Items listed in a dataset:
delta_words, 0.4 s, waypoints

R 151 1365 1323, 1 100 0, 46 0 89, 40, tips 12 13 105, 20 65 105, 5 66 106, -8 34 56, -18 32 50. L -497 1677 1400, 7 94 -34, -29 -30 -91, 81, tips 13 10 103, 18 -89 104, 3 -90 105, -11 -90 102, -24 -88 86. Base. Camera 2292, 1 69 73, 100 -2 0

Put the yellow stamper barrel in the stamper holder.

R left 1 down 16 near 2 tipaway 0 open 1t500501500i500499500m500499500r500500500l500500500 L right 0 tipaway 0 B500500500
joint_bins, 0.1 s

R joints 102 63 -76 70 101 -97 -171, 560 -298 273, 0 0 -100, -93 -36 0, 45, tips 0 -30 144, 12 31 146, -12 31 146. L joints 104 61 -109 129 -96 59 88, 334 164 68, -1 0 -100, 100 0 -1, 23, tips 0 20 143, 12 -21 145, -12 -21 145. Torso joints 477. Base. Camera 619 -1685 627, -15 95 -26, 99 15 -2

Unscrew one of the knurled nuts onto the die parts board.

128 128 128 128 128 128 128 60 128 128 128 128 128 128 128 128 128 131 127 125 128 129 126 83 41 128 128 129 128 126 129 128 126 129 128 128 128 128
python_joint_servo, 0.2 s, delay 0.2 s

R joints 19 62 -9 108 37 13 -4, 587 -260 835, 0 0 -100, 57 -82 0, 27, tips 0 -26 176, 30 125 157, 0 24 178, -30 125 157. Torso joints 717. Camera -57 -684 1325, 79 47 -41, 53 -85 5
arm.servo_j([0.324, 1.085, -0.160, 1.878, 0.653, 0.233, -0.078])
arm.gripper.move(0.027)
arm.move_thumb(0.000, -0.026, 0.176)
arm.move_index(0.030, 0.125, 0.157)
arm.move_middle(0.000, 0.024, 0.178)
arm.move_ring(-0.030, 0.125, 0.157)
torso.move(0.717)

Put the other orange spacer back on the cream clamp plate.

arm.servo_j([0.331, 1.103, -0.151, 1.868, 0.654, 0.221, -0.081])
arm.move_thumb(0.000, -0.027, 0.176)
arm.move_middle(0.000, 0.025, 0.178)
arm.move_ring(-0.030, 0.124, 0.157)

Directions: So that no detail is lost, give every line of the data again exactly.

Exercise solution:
delta_words, 0.4 s, waypoints

R 151 1365 1323, 1 100 0, 46 0 89, 40, tips 12 13 105, 20 65 105, 5 66 106, -8 34 56, -18 32 50. L -497 1677 1400, 7 94 -34, -29 -30 -91, 81, tips 13 10 103, 18 -89 104, 3 -90 105, -11 -90 102, -24 -88 86. Base. Camera 2292, 1 69 73, 100 -2 0

Put the yellow stamper barrel in the stamper holder.

R left 1 down 16 near 2 tipaway 0 open 1t500501500i500499500m500499500r500500500l500500500 L right 0 tipaway 0 B500500500
joint_bins, 0.1 s

R joints 102 63 -76 70 101 -97 -171, 560 -298 273, 0 0 -100, -93 -36 0, 45, tips 0 -30 144, 12 31 146, -12 31 146. L joints 104 61 -109 129 -96 59 88, 334 164 68, -1 0 -100, 100 0 -1, 23, tips 0 20 143, 12 -21 145, -12 -21 145. Torso joints 477. Base. Camera 619 -1685 627, -15 95 -26, 99 15 -2

Unscrew one of the knurled nuts onto the die parts board.

128 128 128 128 128 128 128 60 128 128 128 128 128 128 128 128 128 131 127 125 128 129 126 83 41 128 128 129 128 126 129 128 126 129 128 128 128 128
python_joint_servo, 0.2 s, delay 0.2 s

R joints 19 62 -9 108 37 13 -4, 587 -260 835, 0 0 -100, 57 -82 0, 27, tips 0 -26 176, 30 125 157, 0 24 178, -30 125 157. Torso joints 717. Camera -57 -684 1325, 79 47 -41, 53 -85 5
arm.servo_j([0.324, 1.085, -0.160, 1.878, 0.653, 0.233, -0.078])
arm.gripper.move(0.027)
arm.move_thumb(0.000, -0.026, 0.176)
arm.move_index(0.030, 0.125, 0.157)
arm.move_middle(0.000, 0.024, 0.178)
arm.move_ring(-0.030, 0.125, 0.157)
torso.move(0.717)

Put the other orange spacer back on the cream clamp plate.

arm.servo_j([0.331, 1.103, -0.151, 1.868, 0.654, 0.221, -0.081])
arm.move_thumb(0.000, -0.027, 0.176)
arm.move_middle(0.000, 0.025, 0.178)
arm.move_ring(-0.030, 0.124, 0.157)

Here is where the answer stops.